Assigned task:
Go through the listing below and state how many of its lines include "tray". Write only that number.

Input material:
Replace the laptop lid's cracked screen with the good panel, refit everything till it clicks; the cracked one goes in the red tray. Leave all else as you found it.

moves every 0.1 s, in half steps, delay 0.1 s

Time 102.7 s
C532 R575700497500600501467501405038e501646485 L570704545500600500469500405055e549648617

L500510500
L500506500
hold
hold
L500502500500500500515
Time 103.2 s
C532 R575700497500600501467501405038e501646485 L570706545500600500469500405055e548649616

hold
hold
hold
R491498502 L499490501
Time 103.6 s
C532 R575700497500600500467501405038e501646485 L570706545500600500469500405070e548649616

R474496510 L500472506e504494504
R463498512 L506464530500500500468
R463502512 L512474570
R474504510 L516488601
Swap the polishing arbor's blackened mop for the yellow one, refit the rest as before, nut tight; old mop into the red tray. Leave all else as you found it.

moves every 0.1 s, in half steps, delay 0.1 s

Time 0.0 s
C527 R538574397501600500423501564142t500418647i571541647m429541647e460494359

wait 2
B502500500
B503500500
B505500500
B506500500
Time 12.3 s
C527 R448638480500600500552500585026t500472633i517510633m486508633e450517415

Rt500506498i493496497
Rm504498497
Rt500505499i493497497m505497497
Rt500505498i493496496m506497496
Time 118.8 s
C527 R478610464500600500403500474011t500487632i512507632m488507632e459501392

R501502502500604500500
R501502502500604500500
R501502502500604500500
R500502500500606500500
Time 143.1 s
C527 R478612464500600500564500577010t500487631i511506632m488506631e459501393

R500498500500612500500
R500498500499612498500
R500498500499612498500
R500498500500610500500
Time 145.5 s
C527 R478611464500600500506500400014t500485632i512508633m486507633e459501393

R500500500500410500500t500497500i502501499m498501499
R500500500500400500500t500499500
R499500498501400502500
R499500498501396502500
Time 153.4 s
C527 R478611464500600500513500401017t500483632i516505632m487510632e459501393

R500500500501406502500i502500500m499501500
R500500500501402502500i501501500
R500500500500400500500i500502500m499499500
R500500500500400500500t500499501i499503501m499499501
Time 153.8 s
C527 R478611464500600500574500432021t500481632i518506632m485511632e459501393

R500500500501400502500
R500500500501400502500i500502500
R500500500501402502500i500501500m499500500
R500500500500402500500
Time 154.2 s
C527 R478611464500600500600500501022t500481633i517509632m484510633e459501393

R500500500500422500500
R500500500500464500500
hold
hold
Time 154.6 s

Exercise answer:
2